Besides the oxynitrides, we included all binary nitrides M–N with M being a transition metal or semi-metal cation from the ICSD into the screening as well. Thus, in sum, we prepared 3 batches of candidate compounds, binary nitrides (M–N), ternary oxynitrides (M–O–N) and quaternary oxynitrides (M1–M2–O–N).

1 Phase stability screening

Phase stability is an essential component of high-throughput materials discovery as new proposed candidates need to be stable enough to be synthesizable. To assess if a compound is stable at zero K, we compared its energy versus the energy of other phases or their linear combinations. This can be technically achieved through the convex hull construction.³⁰ Not only does the convex hull construction indicate if a compound is stable versus competing phases but this construction can also be used to assess how unstable a compound is. Therefore, we define the instability energy ΔH, in meV per atom, as the negative of the decomposition reaction energy to the stable phases. Stable compounds have an instability energy ΔH equal to zero and the larger the instability energy ΔH, the less stable the material is.

We performed this stability analysis for all compounds considered in this work. The possible competing phases were mainly obtained from the ICSD.¹⁸ More details on the parameters used for the computations can be found in Jain et al.¹⁴ In addition, we used a recently developed scheme to mix GGA and GGA+U computations³¹ as computations of oxides and oxynitrides are usually performed with GGA+U while all nitrides have been computed with GGA.

In this screening, we eliminated all compounds with an instability energy ΔH larger than 36 meV per atom. We obtained this threshold energy by doing a brief analysis of the instability energy of compounds in the ICSD. We find that more than 80% of the ICSD compounds have an “instability energy ΔH” less than 36 meV per atom. Since the “ICSD compounds” have, in principle, all been synthesized, we consider this threshold to be reasonable to find compounds that can be made.

2 Band gap screening

In this step, we compute the band gap of the remaining candidates and eliminate those with unsuitable band gaps. Since the band gap computed from Kohn–Sham levels is usually lower than the experimental band gap by 30–100%,³² this approach cannot be used for band gap screening. Alternatively, we use the Δ-sol method³² to determine the gaps. The Δ-sol method, motivated by the dielectric screening properties of the homogeneous electron gas, determines the fundamental gap from DFT total energies of systems with an electron or a hole added within the screening radius of the material. Unreliable Kohn–Sham levels are not involved in the determination of the gap, and gross underestimation of band gaps is avoided. When tested across a large number of compounds with diverse chemistries, the Δ-sol method gave a mean absolute error of 0.2 eV for the gap.³² In addition, the method requires three DFT total energy computations so it is acceptable in terms of computational cost. More detailed information is available in ref. 32.

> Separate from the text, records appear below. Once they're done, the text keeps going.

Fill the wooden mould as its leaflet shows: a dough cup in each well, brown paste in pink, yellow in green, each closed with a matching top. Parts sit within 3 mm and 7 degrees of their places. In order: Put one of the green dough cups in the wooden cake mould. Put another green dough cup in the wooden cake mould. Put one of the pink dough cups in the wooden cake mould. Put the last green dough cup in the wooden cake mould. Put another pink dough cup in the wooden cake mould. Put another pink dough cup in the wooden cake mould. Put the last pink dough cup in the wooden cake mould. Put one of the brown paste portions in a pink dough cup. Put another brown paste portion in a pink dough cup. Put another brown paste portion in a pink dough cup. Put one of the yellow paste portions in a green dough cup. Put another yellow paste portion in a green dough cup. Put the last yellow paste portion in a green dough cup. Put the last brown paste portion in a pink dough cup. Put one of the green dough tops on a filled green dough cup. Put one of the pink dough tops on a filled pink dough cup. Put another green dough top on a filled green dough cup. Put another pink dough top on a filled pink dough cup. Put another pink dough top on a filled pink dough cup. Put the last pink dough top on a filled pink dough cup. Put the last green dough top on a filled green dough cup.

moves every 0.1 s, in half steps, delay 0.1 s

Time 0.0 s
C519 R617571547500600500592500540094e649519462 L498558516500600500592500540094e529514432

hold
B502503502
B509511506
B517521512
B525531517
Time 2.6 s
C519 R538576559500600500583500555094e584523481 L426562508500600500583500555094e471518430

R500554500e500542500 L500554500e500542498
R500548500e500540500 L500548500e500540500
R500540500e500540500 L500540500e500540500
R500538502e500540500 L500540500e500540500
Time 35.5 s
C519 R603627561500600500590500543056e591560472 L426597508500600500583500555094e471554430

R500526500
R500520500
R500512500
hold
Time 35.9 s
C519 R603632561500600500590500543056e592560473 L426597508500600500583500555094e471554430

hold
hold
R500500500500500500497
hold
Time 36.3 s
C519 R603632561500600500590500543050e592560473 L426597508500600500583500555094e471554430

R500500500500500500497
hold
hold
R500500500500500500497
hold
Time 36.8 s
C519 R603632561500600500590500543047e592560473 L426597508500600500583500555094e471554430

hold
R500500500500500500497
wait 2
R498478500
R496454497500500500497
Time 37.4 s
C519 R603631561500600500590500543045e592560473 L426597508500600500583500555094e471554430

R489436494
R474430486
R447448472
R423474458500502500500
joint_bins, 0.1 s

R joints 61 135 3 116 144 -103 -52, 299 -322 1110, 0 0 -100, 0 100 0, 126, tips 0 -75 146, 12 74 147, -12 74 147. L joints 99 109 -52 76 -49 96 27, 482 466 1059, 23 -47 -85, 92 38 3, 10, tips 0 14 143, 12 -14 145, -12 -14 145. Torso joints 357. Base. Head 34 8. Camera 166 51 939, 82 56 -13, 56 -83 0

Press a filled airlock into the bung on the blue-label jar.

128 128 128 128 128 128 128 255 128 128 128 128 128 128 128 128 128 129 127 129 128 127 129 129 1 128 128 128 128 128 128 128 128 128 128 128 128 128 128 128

In this screening step, we eliminate all candidates with band gaps lower than 1.3 eV or higher than 3.6 eV. The theoretical lower limit of the band gap for a water-splitting photocatalyst is 1.23 eV,³ but an over-potential of 0.25 eV or more is usually required.^33,34 Therefore, the lowest possible band gap in practice is around 1.5 eV. We further take the mean error of the Δ-sol method, around 0.2 eV, into account and finally set the lower threshold to 1.3 eV. The upper threshold is more flexible. For visible light absorption, 2.7 eV could be a good upper limit. However, we extend the upper limit to 3.6 eV to also capture any interesting oxynitride materials that absorb outside the visible light region.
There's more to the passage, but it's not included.